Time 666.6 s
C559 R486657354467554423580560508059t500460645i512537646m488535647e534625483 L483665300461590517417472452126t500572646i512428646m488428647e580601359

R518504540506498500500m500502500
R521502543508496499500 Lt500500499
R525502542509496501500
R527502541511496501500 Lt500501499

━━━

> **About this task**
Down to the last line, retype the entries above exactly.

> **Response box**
Time 666.6 s
C559 R486657354467554423580560508059t500460645i512537646m488535647e534625483 L483665300461590517417472452126t500572646i512428646m488428647e580601359

R518504540506498500500m500502500
R521502543508496499500 Lt500500499
R525502542509496501500
R527502541511496501500 Lt500501499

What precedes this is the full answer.